INTERCELL AG Bericht gem § 159 Abs 3 iVm Abs 2 Z 3 und § 95 Abs 6 AktG Stock Option Programm
Der Vorstand ist laut 4.11 der Satzung gem § 159 Abs 3 AktG ermächtigt, bis 10.06.2016 mit Zustimmung des Aufsichtsrats eine bedingte Kapitalerhöhung bis zu einem Nennbetrag von EUR 1.500.000,00 einmal oder in mehreren Tranchen für die Einräumung von Aktienoptionen an Arbeitnehmer, leitende Angestellte und Mitglieder des Vorstandes der Gesellschaft oder eines mit ihr verbundenen Unternehmens zu beschließen (genehmigtes bedingtes Kapital 2011). Mit Beschluss vom 9. Dezember 2011 hat der Vorstand beschlossen, von dieser Ermächtigung Gebrauch zu machen und das Grundkapital der Gesellschaft um EUR 1.500.00,00 bedingt durch die Ausgabe von bis zu 1.500.000 Stück neuer auf Inhaber lautender Stückaktien (Stammaktien) mit einem rechnerischen Nennbetrag von je EUR 1,- zu erhöhen. Die Erhöhung des Grundkapitals wird nur soweit durchgeführt, als die Optionsberechtigten von ihrem Bezugsrecht Gebrauch machen. Der Beschluss des Vorstands bedarf eines genehmigenden Beschlusses durch den Aufsichtsrat. Mindestens 14 Tage vor Zustandekommen des Aufsichtsratsbeschlusses ist gem § 82 Abs 9 iVm Abs 8 BörseG ein Bericht gem § 159 Abs 3 iVm Abs 2 Z 3 AktG zu veröffentlichen. Die börserechtliche Veröffentlichung ersetzt die aktienrechtliche Veröffentlichung (§ 82 Abs 10 BörseG).

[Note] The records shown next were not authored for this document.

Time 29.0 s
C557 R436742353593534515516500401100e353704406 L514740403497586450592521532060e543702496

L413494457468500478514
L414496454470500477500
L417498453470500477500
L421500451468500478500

Grundsätze und Leistungsanreize, die den Aktienoptionen zu Grunde liegen Mit der Optionseinräumung soll die Motivation der Optionsberechtigten, zur Wertsteigerung der Gesellschaft beizutragen, erhöht werden. Eingeräumte und einzuräumende Optionen Bislang wurde folgende Anzahl an Aktienoptionen eingeräumt (exklusive verfallener und ausgeübter Optionen):
Optionsberechtigte Anzahl der Optionen
Aufsichtsratsmitglieder
Michel Gréco (Vorsitzender) 53.750
Ernst Afting 61.250
James R. Sulat 52.500
Alexander von Gabain 270.000
Hans Wigzell 55.000
Thomas Szucs 10.000
Vorstandsmitglieder
Thomas Lingelbach (Vorsitzender) 450.000
Reinhard Kandera 272.000
Stapha Bakali 150.000
Leitende Angestellte 578.400
Übrige Arbeitnehmer 221.875
Arbeitnehmer von Tochtergesellschaften 683.071
Summe 2.857.846
In der Aufstellung sind 542.000 Aktienoptionen aus den Jahren 2007, 2008 und 2009, auf welche die Mitglieder des Vorstandes und des Aufsichtsrats verzichten, noch enthalten.
Es sollen nunmehr weitere 1.500.000 Optionen, hievon 178.000 an Arbeitnehmer, 379.000 an leitende Angestellte, 493.000 an Angestellte von Tochterunternehmen sowie 150.000 an das Vorstandsmitglied Thomas Lingelbach, 150.000 an das Vorstandsmitglied Stapha Bakali und 150.000 an das Vorstandsmitglied Reinhard Kandera eingeräumt werden, wobei die Optionen zum Teil durch das oben genannte neue bedingte Kapital und zum Teil durch eigene Aktien bedient werden sollen, daher wird der Bericht auch gem § 95 Abs 6 AktG von Vorstand und Aufsichtsrat erstattet. Das Ausmaß der den einzelnen Mitarbeitern anzubietenden Aktienoptionen wurde mittels Vorstandsbeschluss unter Berücksichtigung der im ESOP 2011näher festgelegten Kriterien bestimmt. Die Zuteilung der Optionen an die Vorstandsmitglieder obliegt dem Aufsichtsrat.
Wesentliche Bedingungen der Aktienoptionsverträge
(i) Jeder Optionsberechtigte hat das Recht, nach Maßgabe der näheren Bestimmungen eines Aktienoptionsvertrages, welcher die wesentlichen Bestimmungen des ESOP 2011 beinhaltet, pro zugeteilter Aktienoption gegen Zahlung des Ausübungspreises eine Aktie der Gesellschaft zu erwerben. Der Ausübungspreis, das ist jener Preis, den die Optionsberechtigten bei Ausübung der Option an die Gesellschaft bezahlen müssen, beträgt EUR 1,94 (letzter Schlusskurs der Intercell-Aktie vor dieser Veröffentlichung). Sollte der Schlusskurs am Tag vor dem Aufsichtsratsbeschluss, höher sein, so ist dieser der Ausübungspreis.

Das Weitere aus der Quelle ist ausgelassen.